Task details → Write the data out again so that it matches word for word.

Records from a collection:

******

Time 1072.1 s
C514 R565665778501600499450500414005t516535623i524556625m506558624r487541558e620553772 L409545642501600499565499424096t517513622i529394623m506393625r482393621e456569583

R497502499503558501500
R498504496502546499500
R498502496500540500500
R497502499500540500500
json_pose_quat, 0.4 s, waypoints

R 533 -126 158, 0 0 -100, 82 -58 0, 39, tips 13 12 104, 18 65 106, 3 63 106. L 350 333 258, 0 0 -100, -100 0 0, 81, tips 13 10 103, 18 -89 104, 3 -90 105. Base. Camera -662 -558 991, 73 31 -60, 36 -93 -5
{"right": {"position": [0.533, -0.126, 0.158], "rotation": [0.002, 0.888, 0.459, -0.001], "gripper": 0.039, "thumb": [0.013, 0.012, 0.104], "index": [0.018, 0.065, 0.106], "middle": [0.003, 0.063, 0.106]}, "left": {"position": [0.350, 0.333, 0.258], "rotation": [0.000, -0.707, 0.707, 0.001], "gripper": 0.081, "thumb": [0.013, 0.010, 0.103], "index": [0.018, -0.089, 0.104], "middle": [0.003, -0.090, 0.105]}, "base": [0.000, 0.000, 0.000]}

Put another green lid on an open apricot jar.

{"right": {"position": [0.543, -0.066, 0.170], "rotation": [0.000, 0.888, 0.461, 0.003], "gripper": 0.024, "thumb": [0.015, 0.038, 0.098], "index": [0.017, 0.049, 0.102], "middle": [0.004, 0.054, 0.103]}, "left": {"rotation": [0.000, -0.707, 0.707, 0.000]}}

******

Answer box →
Time 1072.1 s
C514 R565665778501600499450500414005t516535623i524556625m506558624r487541558e620553772 L409545642501600499565499424096t517513622i529394623m506393625r482393621e456569583

R497502499503558501500
R498504496502546499500
R498502496500540500500
R497502499500540500500
json_pose_quat, 0.4 s, waypoints

R 533 -126 158, 0 0 -100, 82 -58 0, 39, tips 13 12 104, 18 65 106, 3 63 106. L 350 333 258, 0 0 -100, -100 0 0, 81, tips 13 10 103, 18 -89 104, 3 -90 105. Base. Camera -662 -558 991, 73 31 -60, 36 -93 -5
{"right": {"position": [0.533, -0.126, 0.158], "rotation": [0.002, 0.888, 0.459, -0.001], "gripper": 0.039, "thumb": [0.013, 0.012, 0.104], "index": [0.018, 0.065, 0.106], "middle": [0.003, 0.063, 0.106]}, "left": {"position": [0.350, 0.333, 0.258], "rotation": [0.000, -0.707, 0.707, 0.001], "gripper": 0.081, "thumb": [0.013, 0.010, 0.103], "index": [0.018, -0.089, 0.104], "middle": [0.003, -0.090, 0.105]}, "base": [0.000, 0.000, 0.000]}

Put another green lid on an open apricot jar.

{"right": {"position": [0.543, -0.066, 0.170], "rotation": [0.000, 0.888, 0.461, 0.003], "gripper": 0.024, "thumb": [0.015, 0.038, 0.098], "index": [0.017, 0.049, 0.102], "middle": [0.004, 0.054, 0.103]}, "left": {"rotation": [0.000, -0.707, 0.707, 0.000]}}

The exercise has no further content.